Долгий изнурительный месяц после ночного этого десанта Лилия в прямом и переносном смысле не слезала с супруга, вместе со спермой выкачивая из него согласие подать на ПМЖ в Германию на правах потомка жертв еврейского населения во искупление вины нацизма перед многострадальным, хотя и богоизбранным народом. Ни в какую Неметчину русский поэт Евгений Волынкин ехать не собирался, не хотел и, наконец, не желал, и даже слышать об этом не мог без содрогания всей памяти сердца и нервной системы. Тем более что жертвой себя никак не ощущал. Еврейская мама родилась в 1946 году вообще в Вильнюсе, в семье малозаметного, но дальновидного портного, который вовремя купил себе в отдалении от исторических преобразований хуторок и умер там своей смертью в возрасте девяноста восьми лет, получив Медаль
Независимости из рук самой госпожи Прунскене.
А ундина Евдокия угасала, суд да дело, на глазах. Уж и соседи стали
Жене пенять: ты чего ж, Волынкин, писатель ты хренов, жену совсем заморил? Пушкин ты, блин, или Лермонтов Михаил Юрьевич? Где у тебя совесть – вывез из экологически чистого оазиса в районе малахитовых отрогов, огневушку, можно сказать, поскакушку – и что мы видим?
Хиреет баба, чахнет и сохнет, как ивушка неплакучая, а ты как трескал с мужиками, так и трескаешь, а жена вот-вот помрет. Даже
Валька Баттерфляй снарядила своего Артура: соскобли, мол, ему граммов пять-семь рогового вещества, пусть попьет женщина для общего укрепления и регенерации на клеточном уровне.

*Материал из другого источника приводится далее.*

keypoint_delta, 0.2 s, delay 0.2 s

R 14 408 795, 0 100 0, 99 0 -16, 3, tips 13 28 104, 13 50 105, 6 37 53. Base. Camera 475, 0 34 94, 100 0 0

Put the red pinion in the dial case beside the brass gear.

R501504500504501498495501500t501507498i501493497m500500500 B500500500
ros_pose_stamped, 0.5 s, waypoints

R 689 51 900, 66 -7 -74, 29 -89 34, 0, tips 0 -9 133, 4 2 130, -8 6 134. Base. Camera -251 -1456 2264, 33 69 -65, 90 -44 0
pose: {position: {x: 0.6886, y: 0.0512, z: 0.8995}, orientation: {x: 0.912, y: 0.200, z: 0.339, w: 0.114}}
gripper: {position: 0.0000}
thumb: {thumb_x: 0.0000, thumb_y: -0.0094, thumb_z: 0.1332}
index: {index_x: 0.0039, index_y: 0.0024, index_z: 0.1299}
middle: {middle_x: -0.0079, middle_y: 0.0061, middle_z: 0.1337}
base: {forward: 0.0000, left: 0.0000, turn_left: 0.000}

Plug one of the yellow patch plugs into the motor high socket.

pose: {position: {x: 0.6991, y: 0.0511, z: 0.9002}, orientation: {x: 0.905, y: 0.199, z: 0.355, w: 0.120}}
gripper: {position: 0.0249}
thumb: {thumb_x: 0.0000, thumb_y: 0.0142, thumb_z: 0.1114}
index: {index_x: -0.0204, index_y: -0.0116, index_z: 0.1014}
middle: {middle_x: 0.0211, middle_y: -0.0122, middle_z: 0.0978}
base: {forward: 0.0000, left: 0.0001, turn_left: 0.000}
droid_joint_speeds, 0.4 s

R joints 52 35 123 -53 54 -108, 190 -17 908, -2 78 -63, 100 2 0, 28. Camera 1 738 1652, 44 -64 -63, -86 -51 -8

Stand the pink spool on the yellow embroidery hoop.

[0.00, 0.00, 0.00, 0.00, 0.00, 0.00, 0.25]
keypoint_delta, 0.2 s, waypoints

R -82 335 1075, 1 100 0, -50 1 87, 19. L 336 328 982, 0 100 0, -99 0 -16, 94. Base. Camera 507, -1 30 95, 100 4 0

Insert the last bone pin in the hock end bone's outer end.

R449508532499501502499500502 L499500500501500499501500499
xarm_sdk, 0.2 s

Волынкин понимал, что агитацию в семейных ячейках жильцов и ближайших собутыльников проводит сама Евдокия, она же Лилия и, прямо скажем, Дуська. Однако совесть русского интеллигента, отягощенная еврейским генокодом, мучила его, как французского летчика Экзюпери, который раз и навсегда врезал человечеству по почкам доктриной, что ты, мол, в ответе за того, кого, идиот этакий, приручил. И кончен бал.

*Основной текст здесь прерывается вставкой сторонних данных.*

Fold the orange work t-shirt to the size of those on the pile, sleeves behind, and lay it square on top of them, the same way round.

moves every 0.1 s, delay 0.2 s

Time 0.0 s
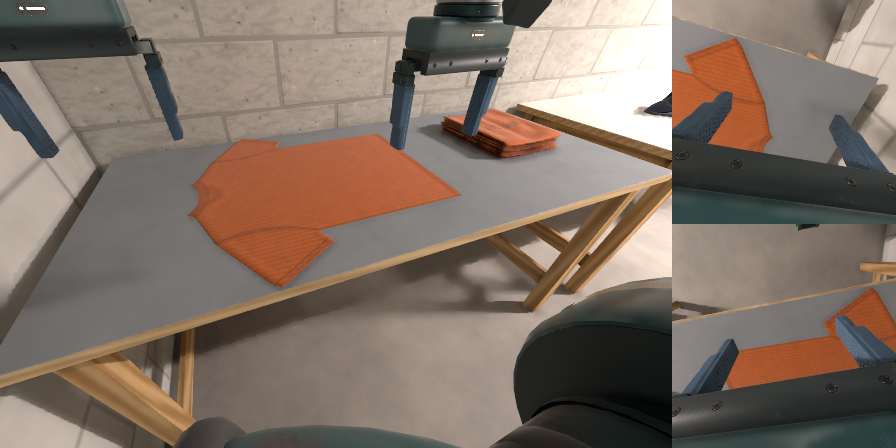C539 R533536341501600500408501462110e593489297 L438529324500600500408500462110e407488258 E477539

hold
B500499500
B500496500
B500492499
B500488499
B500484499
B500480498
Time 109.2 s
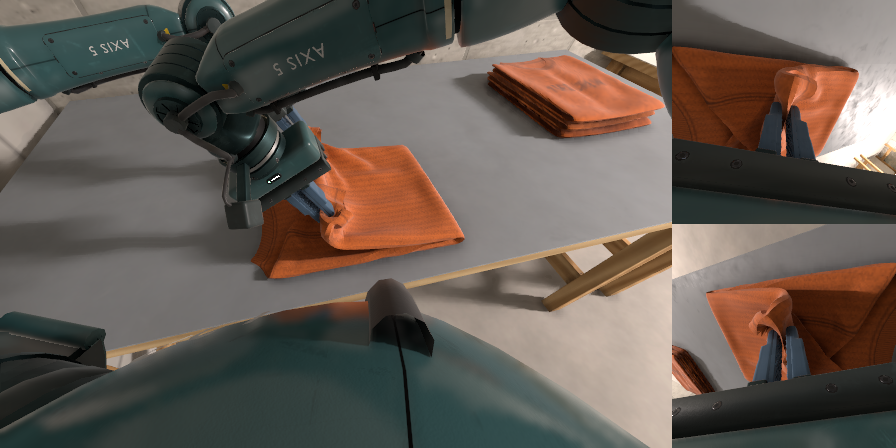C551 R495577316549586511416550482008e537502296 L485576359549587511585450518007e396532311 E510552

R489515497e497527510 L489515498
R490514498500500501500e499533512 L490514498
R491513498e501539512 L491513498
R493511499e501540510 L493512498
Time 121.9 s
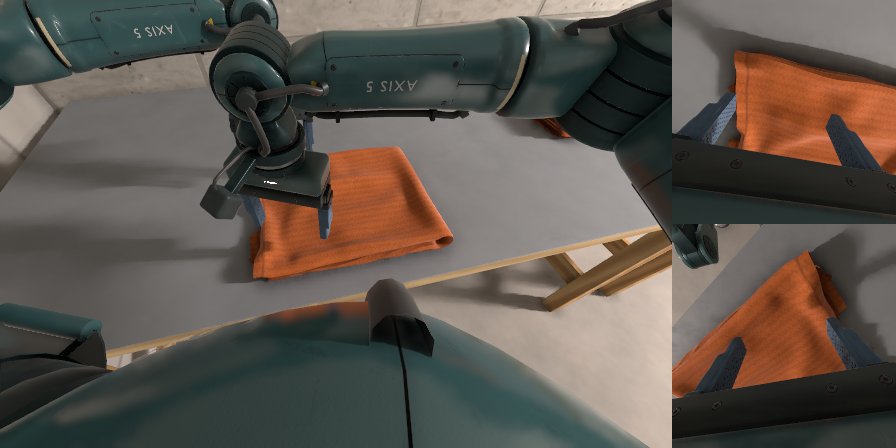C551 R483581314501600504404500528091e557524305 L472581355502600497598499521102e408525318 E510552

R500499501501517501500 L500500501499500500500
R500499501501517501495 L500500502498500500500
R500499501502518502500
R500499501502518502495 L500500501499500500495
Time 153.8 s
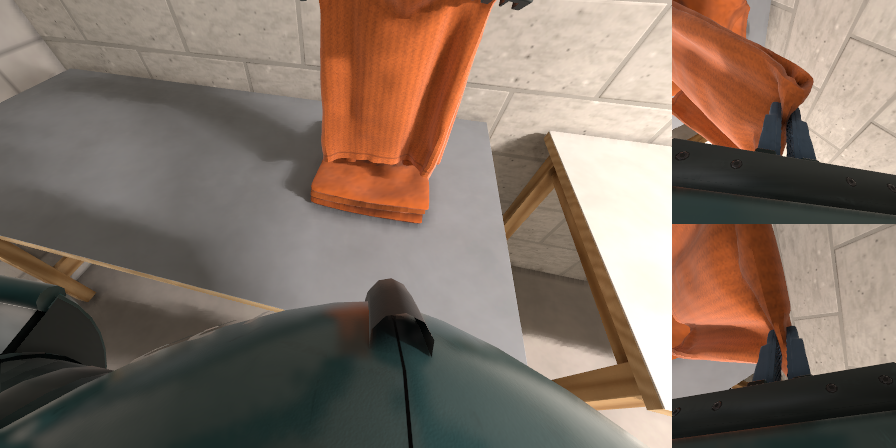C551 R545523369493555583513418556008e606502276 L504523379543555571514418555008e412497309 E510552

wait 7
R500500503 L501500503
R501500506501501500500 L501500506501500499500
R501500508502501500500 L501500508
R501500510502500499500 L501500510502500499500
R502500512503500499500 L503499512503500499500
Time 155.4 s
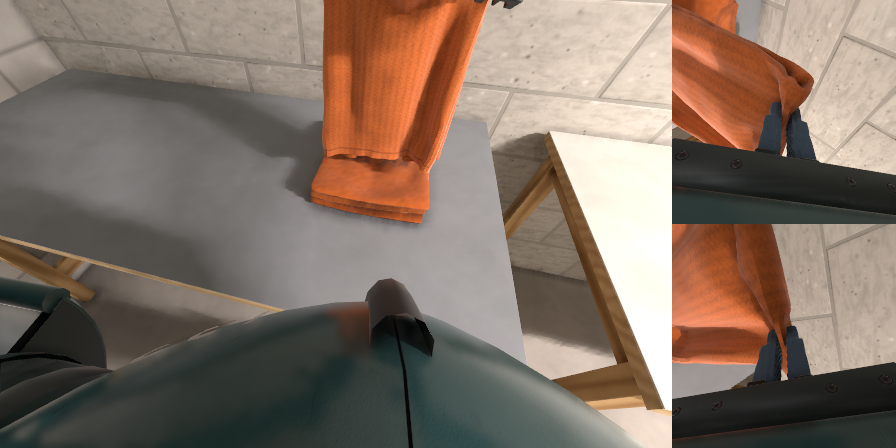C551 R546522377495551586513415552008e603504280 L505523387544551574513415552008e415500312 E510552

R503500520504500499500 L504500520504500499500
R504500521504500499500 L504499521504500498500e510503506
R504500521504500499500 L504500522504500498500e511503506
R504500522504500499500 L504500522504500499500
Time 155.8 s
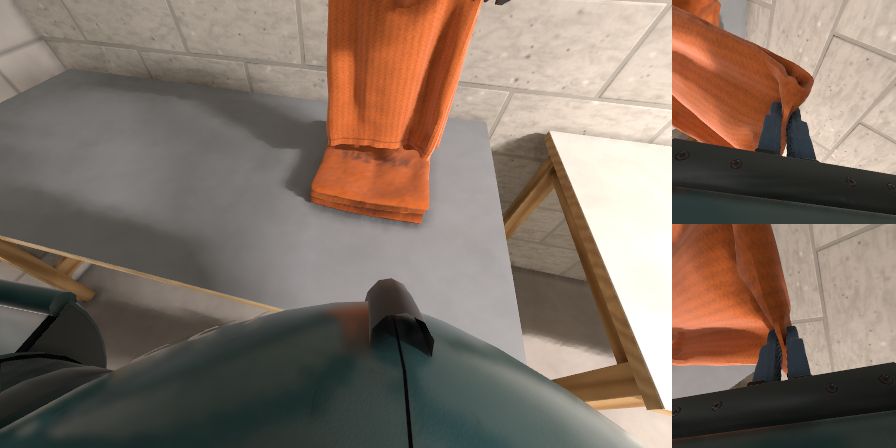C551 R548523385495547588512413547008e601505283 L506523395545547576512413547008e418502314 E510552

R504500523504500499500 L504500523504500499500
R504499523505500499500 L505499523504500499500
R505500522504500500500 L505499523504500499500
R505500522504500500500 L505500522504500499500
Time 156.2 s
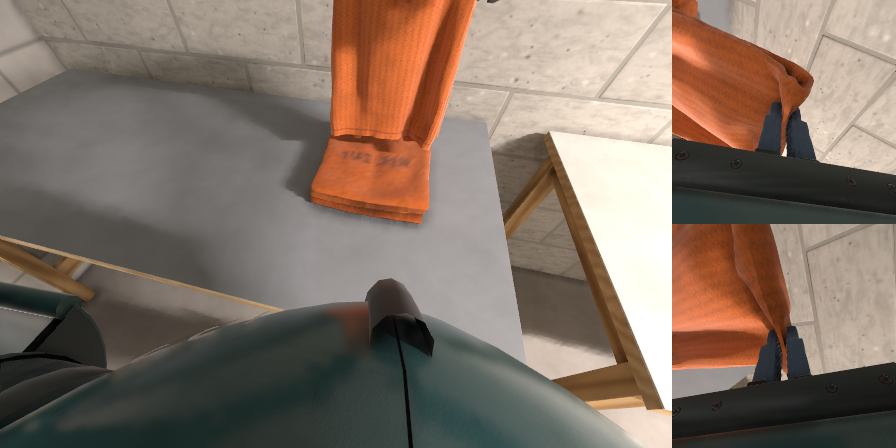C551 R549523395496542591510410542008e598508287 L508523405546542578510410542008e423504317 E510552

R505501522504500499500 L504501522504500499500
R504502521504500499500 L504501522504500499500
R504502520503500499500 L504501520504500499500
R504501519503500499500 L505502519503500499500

Малахитовые деньги, между тем, подошли к концу. “Секс по телефону” прикрыли. Артур со своей Валентиной взял да и свинтил в Англию, где у Маколина, худо-бедно, оставался родовой замок в графстве
Саутгемптон. И Дуська вообще взбесилась. А тут еще Амплитуда Кузина, близкая женщина офицера в отставке Никиты Голубя, привела к
Волынкиным по-соседски одного психотерапевта, доктора Шварца. И этот
Шварц всего за тридцать баксов нашел у Евдокии аллергический полиневрит на фоне лимфотоксикоза, который лечат только в одном санатории на берегу Рейна, где сочетание горного воздуха, горячих источников и озер, обогащенных подземными ключами, не говоря уже о дубовых рощах вперемешку с реликтовой сосной, образует уникальный микроклимат… Не хочу вас пугать, но речь идет (как мужчина мужчине) о жизни – или, поймите меня правильно, медленном и, будем откровенны, мучительном угасании…
В общежитии беженцев на окраине какой-то микроскопической деревни с длиннейшим названием, что на земле Рейнланд-Пфальц, куда Волынкиных распределили на жительство, вышел скандал. Ванной разрешалось пользоваться раз в день и ровно пятнадцать минут. Толстая немка из иммиграционной службы долго выговаривала “фрау Фолинкин” через переводчика, что тут ей “найн Вольга”, тут орднунг, будьте любезны!
Немецкий доктор никаких болезней у фрау Фолинкин не нашел, за исключением естественного в ее возрасте климакса, и на санаторное лечение по фашистской страховке направить отказался. В этот знаменательный день Женя Волынкин, поэт в тисках эмиграции, назвал свою опухшую от слез и варикоза жену коровой уральской и старой дурой, дал ей (слегка) по шее и посетовал, что двадцать лет назад ее вместе с потрохами и гребаным лимфотоксикозом в одном флаконе не сожрали раки.